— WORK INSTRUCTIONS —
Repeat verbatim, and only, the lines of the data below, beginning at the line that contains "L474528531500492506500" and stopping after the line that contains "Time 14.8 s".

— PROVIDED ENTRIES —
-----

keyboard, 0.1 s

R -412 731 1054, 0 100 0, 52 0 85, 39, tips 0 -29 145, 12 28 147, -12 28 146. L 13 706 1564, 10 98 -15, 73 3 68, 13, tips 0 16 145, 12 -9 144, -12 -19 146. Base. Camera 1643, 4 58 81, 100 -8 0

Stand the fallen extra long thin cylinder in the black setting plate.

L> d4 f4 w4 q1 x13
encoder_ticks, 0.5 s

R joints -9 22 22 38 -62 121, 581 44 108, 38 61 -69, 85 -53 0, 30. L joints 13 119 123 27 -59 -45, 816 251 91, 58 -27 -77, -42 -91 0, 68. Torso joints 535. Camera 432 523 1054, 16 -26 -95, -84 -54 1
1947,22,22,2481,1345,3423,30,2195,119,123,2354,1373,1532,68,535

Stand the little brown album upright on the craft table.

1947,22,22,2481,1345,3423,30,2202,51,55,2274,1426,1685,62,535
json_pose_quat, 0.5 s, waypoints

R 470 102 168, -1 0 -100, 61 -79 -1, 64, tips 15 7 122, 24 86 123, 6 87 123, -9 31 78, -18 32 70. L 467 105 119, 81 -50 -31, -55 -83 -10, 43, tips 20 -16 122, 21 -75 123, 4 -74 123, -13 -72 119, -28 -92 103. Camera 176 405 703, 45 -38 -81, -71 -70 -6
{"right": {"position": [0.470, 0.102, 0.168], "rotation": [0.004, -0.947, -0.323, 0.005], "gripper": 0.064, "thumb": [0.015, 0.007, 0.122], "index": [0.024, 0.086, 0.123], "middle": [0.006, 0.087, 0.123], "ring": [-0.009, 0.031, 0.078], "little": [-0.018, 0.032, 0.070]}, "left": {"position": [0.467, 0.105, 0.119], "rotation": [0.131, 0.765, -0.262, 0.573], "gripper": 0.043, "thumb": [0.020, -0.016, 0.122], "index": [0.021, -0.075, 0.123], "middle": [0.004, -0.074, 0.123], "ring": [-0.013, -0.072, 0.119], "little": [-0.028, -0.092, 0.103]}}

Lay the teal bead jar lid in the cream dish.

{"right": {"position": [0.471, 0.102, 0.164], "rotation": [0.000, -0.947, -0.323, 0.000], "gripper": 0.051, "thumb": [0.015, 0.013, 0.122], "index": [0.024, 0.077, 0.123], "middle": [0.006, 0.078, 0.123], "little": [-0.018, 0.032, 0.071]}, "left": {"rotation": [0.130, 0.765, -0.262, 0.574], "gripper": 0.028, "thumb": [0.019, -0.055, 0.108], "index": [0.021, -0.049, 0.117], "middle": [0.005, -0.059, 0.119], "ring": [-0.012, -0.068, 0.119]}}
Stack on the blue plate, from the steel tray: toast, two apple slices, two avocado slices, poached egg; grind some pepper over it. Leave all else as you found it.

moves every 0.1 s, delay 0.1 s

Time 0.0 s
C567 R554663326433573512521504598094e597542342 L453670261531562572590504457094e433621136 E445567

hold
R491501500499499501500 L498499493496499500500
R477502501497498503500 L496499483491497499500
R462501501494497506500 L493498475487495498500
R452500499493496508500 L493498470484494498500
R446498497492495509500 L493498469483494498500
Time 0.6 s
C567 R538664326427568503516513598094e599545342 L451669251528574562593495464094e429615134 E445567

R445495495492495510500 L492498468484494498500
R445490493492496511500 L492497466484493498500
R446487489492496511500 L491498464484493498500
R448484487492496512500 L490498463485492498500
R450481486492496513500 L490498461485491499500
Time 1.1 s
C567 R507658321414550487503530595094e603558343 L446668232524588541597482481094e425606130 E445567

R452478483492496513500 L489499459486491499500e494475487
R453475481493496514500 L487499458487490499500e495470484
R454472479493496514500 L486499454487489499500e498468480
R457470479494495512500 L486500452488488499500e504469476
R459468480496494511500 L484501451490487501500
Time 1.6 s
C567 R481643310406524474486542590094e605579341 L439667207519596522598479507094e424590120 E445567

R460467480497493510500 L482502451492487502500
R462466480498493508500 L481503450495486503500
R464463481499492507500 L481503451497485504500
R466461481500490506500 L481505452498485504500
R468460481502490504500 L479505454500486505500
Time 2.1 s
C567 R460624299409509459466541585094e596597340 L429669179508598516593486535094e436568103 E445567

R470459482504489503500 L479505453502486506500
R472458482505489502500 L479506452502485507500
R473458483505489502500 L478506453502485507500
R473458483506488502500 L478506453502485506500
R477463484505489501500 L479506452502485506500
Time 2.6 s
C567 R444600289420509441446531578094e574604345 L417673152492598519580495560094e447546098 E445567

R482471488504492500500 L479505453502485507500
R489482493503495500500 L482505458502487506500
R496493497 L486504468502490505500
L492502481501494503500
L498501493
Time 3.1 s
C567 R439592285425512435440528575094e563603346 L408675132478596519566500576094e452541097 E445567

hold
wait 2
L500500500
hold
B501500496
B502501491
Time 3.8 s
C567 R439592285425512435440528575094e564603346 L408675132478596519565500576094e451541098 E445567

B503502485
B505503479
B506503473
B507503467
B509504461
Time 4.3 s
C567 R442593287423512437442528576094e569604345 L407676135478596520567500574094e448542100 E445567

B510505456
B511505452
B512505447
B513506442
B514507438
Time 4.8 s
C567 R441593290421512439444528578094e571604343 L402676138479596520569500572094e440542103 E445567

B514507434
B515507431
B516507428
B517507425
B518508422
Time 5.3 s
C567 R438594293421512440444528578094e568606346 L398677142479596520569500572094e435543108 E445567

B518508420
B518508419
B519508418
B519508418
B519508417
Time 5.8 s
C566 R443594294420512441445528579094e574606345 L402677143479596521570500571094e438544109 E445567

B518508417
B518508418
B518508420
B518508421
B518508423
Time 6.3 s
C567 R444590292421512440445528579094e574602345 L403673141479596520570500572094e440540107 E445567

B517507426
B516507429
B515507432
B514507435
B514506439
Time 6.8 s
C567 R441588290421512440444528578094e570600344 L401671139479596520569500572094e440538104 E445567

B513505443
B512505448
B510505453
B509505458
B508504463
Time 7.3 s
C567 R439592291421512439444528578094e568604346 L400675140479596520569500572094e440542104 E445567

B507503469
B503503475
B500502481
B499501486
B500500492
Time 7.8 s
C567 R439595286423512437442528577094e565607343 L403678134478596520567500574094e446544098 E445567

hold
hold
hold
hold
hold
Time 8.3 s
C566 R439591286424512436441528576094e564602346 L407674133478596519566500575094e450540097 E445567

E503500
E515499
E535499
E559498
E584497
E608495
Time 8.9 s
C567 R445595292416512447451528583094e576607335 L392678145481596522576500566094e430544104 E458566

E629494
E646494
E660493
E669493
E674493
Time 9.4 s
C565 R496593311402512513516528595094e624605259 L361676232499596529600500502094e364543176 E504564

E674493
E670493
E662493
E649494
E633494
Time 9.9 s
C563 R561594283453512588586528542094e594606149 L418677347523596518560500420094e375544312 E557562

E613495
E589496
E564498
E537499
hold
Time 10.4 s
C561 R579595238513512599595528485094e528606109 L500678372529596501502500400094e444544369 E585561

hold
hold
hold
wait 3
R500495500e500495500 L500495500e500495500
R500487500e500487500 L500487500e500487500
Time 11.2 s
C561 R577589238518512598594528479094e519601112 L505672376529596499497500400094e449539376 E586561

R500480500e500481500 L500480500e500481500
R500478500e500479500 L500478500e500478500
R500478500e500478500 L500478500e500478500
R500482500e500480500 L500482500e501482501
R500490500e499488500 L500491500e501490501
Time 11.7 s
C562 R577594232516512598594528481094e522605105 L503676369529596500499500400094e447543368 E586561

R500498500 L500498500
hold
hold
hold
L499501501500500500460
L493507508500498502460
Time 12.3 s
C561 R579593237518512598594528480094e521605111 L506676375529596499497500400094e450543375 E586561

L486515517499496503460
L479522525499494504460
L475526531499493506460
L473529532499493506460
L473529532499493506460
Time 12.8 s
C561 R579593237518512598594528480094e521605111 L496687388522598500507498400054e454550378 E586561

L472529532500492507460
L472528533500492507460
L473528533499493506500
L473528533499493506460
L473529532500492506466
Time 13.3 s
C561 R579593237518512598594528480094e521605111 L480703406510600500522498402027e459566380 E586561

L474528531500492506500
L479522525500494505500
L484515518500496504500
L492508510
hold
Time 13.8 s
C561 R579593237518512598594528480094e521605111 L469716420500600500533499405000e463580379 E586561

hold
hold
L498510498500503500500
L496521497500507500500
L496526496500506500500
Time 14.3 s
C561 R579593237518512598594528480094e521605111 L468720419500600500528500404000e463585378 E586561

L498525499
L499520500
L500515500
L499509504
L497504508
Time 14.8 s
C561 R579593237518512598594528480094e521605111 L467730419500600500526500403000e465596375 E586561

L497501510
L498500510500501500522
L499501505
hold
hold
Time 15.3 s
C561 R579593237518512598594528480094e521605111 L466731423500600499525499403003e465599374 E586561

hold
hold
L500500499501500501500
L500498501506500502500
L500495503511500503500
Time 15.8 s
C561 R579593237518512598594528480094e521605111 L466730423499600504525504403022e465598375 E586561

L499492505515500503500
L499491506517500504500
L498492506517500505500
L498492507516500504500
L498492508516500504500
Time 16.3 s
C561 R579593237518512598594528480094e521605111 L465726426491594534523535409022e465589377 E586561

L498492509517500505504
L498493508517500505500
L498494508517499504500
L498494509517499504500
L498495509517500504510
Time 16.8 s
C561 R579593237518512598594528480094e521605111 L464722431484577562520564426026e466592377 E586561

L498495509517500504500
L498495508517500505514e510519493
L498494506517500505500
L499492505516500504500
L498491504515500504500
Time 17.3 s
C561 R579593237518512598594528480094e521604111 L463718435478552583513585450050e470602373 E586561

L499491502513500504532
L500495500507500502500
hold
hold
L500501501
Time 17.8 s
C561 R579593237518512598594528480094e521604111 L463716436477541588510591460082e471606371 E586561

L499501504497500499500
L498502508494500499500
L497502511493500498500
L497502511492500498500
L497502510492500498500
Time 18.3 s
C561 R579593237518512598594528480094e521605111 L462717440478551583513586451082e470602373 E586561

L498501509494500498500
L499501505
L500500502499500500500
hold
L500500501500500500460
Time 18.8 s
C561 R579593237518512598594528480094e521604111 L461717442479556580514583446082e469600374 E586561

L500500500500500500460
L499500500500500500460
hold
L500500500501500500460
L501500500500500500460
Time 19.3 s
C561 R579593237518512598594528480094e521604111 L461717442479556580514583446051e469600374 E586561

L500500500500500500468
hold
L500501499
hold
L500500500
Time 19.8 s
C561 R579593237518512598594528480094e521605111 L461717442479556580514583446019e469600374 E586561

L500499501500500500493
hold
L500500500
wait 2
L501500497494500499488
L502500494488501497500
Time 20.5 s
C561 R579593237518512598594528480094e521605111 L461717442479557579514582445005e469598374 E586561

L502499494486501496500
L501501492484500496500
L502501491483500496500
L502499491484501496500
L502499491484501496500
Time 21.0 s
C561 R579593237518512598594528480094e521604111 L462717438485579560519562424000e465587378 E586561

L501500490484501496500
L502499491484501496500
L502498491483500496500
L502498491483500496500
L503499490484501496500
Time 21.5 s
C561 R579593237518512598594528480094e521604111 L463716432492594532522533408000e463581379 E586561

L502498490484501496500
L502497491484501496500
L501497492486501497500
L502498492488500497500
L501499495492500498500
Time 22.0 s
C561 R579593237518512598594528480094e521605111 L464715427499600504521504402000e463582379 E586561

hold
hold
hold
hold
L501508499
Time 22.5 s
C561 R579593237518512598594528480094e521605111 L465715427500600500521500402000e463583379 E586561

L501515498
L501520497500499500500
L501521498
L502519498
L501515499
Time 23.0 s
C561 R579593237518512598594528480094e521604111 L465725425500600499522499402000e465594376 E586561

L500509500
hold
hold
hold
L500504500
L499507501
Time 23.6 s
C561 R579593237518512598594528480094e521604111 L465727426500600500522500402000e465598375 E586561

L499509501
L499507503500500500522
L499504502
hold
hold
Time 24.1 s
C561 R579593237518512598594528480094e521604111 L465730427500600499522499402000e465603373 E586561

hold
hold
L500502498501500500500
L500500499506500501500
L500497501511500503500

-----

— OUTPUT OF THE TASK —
L474528531500492506500
L479522525500494505500
L484515518500496504500
L492508510
hold
Time 13.8 s
C561 R579593237518512598594528480094e521605111 L469716420500600500533499405000e463580379 E586561

hold
hold
L498510498500503500500
L496521497500507500500
L496526496500506500500
Time 14.3 s
C561 R579593237518512598594528480094e521605111 L468720419500600500528500404000e463585378 E586561

L498525499
L499520500
L500515500
L499509504
L497504508
Time 14.8 s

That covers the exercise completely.